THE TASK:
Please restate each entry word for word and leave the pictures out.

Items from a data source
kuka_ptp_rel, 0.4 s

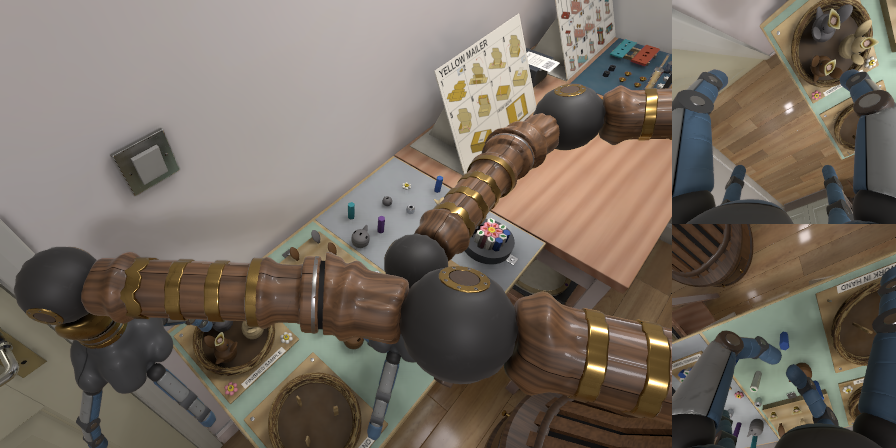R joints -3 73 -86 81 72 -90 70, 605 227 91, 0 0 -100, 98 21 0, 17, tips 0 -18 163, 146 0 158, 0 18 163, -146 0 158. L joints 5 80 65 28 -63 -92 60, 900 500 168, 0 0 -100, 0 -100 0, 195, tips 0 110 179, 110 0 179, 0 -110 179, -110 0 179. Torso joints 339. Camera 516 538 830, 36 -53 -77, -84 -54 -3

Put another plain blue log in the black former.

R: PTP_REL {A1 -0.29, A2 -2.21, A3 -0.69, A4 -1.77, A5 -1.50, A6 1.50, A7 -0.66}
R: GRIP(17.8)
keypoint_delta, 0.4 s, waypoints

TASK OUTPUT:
kuka_ptp_rel, 0.4 s

R joints -3 73 -86 81 72 -90 70, 605 227 91, 0 0 -100, 98 21 0, 17, tips 0 -18 163, 146 0 158, 0 18 163, -146 0 158. L joints 5 80 65 28 -63 -92 60, 900 500 168, 0 0 -100, 0 -100 0, 195, tips 0 110 179, 110 0 179, 0 -110 179, -110 0 179. Torso joints 339. Camera 516 538 830, 36 -53 -77, -84 -54 -3

Put another plain blue log in the black former.

R: PTP_REL {A1 -0.29, A2 -2.21, A3 -0.69, A4 -1.77, A5 -1.50, A6 1.50, A7 -0.66}
R: GRIP(17.8)
keypoint_delta, 0.4 s, waypoints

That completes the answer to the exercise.